I can’t say that is the case, irrefutably, but that’s the impression I’m getting.

Certainly Norm is pro-AV and the Guardian. The Green Party is pushing for a Yes to AV too.

The Right-wing media are for the status quo, and saying No to AV.

As far as I can see much of this Yes to AV sentiment is based on the notion that there is a malaise within the electoral system and that AV will change that, or at least that is the hope.

I can’t quite see the evidence behind it, or how it will galvanise a largely cynical population to vote for mostly useless politicians with their own agendas. I think that the problem of electoral participation in Britain and many other countries is more deeply seated than the choice of voting system. There is a significant disenchantment with bourgeois politics in general, and voting specifically. I suspect the problem of voter participation has more to do with the social hegemony and class nature of a society than the selection and use of any particular voting system.

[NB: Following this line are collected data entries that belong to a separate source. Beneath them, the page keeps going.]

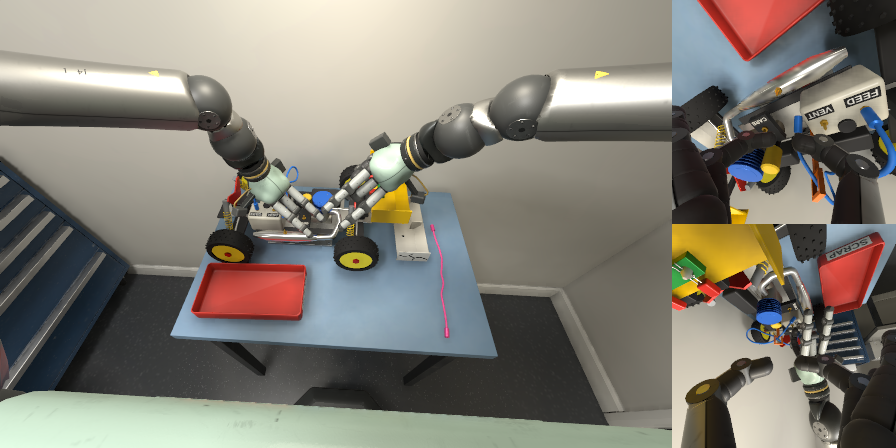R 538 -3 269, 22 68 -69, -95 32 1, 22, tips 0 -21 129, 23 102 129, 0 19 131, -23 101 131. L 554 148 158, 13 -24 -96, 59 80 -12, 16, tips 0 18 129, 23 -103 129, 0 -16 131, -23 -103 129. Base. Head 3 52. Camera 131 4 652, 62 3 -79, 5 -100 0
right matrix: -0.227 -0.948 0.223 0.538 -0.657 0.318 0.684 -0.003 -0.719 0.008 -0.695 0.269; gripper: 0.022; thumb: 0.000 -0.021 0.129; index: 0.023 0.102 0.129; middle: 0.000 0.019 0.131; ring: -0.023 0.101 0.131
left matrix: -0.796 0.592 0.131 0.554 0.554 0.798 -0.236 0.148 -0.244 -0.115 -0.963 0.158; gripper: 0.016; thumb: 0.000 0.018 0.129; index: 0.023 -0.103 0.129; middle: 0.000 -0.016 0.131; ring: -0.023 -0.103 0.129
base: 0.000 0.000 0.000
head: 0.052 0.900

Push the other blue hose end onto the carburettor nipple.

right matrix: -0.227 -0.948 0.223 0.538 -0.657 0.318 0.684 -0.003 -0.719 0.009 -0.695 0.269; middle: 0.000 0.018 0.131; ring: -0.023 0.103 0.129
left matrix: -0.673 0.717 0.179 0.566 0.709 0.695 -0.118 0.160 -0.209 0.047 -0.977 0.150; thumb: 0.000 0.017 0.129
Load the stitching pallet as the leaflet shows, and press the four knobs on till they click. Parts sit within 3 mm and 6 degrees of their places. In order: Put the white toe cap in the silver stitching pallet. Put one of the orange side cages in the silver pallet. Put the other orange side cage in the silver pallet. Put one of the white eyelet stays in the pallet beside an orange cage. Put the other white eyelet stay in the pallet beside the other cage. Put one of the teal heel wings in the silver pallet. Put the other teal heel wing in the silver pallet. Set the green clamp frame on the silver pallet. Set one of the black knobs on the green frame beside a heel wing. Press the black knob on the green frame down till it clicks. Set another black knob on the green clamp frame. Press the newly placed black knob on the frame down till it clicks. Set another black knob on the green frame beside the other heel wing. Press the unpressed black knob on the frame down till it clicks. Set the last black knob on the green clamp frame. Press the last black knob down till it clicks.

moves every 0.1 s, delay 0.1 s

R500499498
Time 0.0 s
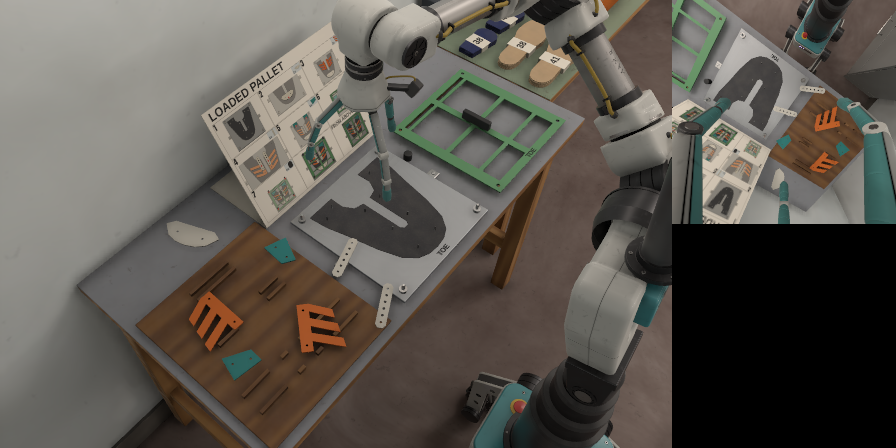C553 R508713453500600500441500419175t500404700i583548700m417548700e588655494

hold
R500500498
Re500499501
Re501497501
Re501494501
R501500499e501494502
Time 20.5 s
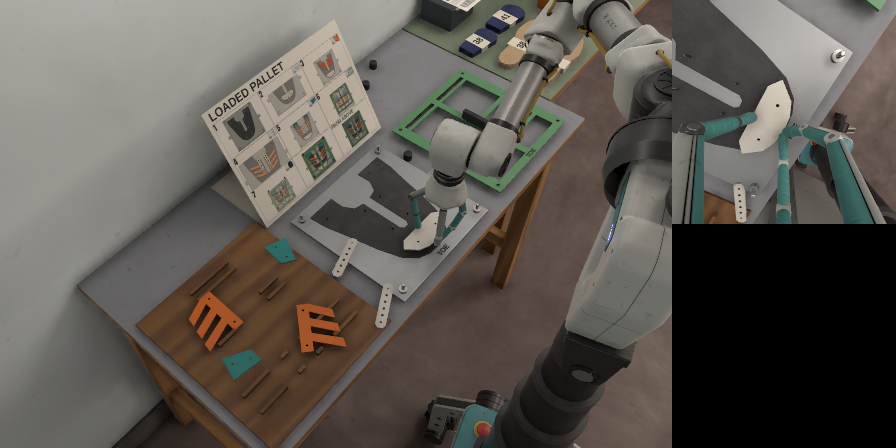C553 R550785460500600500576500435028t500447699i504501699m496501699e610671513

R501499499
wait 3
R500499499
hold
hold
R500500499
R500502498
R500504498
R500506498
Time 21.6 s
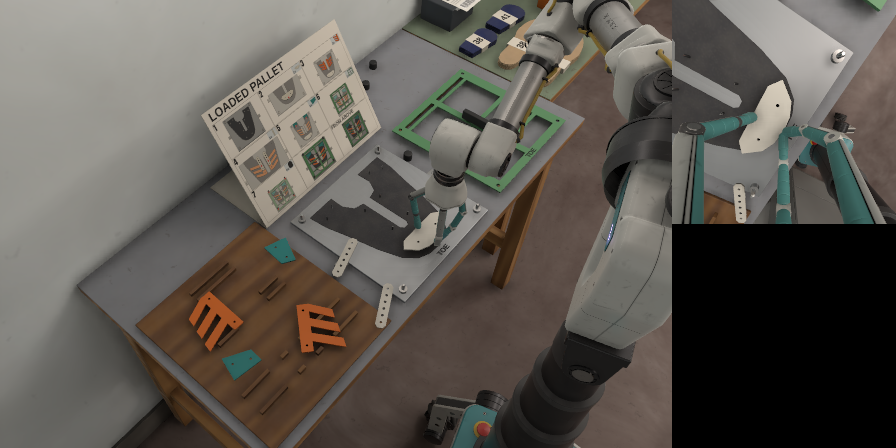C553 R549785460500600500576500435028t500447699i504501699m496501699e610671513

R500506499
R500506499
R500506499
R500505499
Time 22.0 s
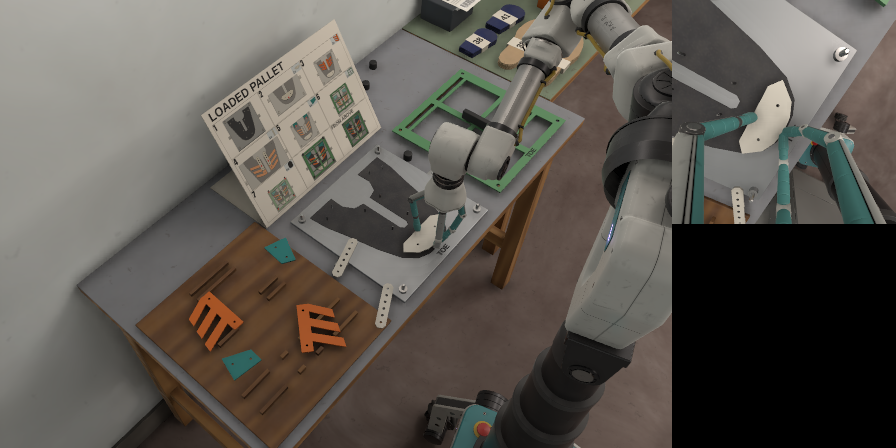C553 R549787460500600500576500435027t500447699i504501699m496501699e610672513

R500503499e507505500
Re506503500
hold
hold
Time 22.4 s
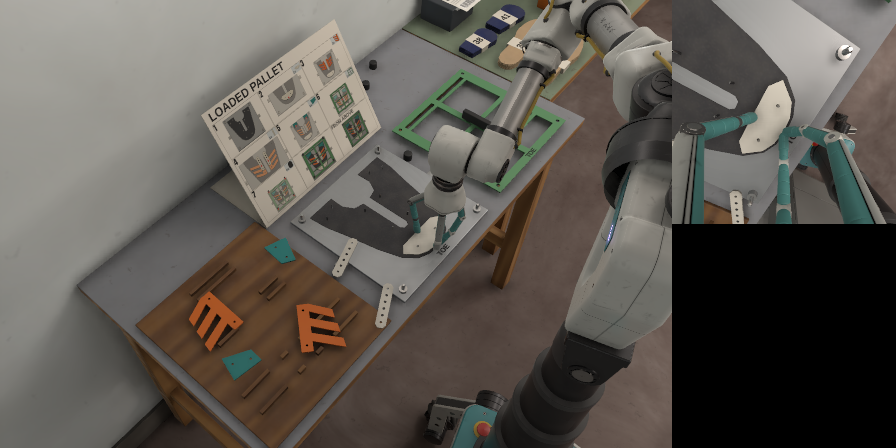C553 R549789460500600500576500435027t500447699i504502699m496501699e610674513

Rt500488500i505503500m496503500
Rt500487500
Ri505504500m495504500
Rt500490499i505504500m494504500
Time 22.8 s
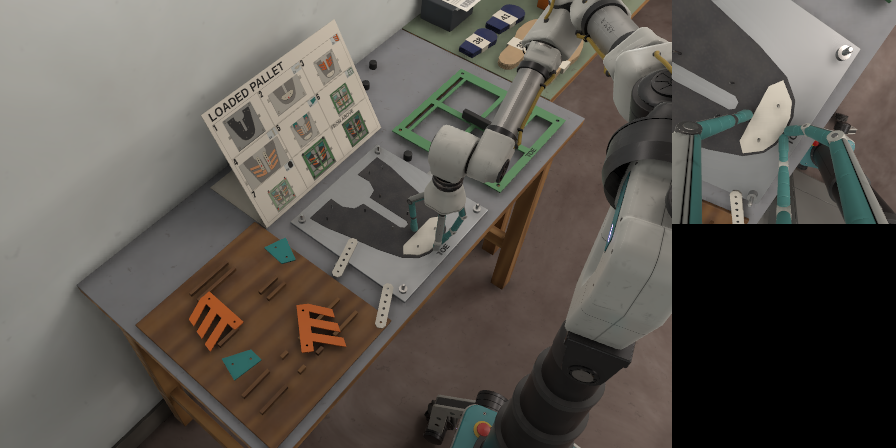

My sense is that in Britain there will be a low turnout for this referendum, those particularly keen on AV will vote for it and will make the effort to vote. Those disenchanted won’t bother, many others voting against it as the Yes to AV arguments don’t seem to have won people over. My gut feeling is that it will fail.

I would like to think that the political consequence of a defeat of AV could be the eventual disintegration of the Tory-Lib Dem coalition, but we’ll see.